The correlation, however, is not as strong as it likely would be if all other factors were held constant.  The rise, later fall, of the crack epidemic undoubtedly affected crime rates. So, too, did the legalization of abortion, largely accomplished by Roe v. Wade, as demonstrated by Steven Levitt and John Donohue in an academic paper published in 2001 and popularized in the book Freakonomics (excerpt from the movie, below).







The theory proved controversial, as one would expect, especially because Levitt and Donohue were (falsely) accused of recommending abortion, a sin to the right.  (At other times, conservatives blame crime on unprepared, permissive parents. Go figure.) Liberals were not thrilled because it implied individuals in poor communities and in black communities (which are disproportionately poor) more often engage in delinquency, a reality recognized by most Americans but which dare not be acknowledged in polite society. Aside from the data however, it is a notion (whose critics have been largely refuted by Levitt) rooted in common sense, unless one supposes that children who are wanted and able to be adequately cared for will go on to commit crime as often as unfortunate individuals.

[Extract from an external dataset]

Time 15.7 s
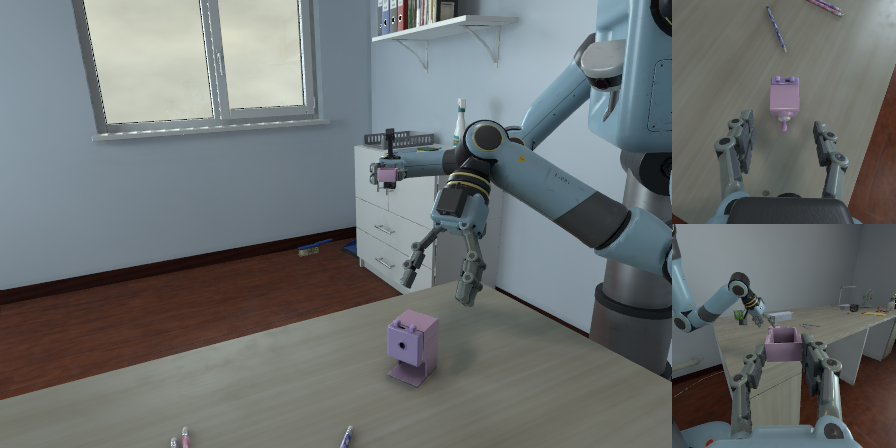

Early last year, Mother Jones' Kevin Drum reported on research conducted on from 1994-2012 by economist Rick Nevins (his graphs of correlation between lead and IQ and of lead in gas and violent crime, below), graduate student Jessica Wolpaw Reyes, and others, and summarized

During the '70s and '80s, the introduction of the catalytic converter, combined with increasingly stringent Environmental Protection Agency rules, steadily reduced the amount of leaded gasoline used in America, but Reyes discovered that this reduction wasn't uniform. In fact, use of leaded gasoline varied widely among states, and this gave Reyes the opening she needed. If childhood lead exposure really did produce criminal behavior in adults, you'd expect that in states where consumption of leaded gasoline declined slowly, crime would decline slowly too. Conversely, in states where it declined quickly, crime would decline quickly. And that's exactly what she found.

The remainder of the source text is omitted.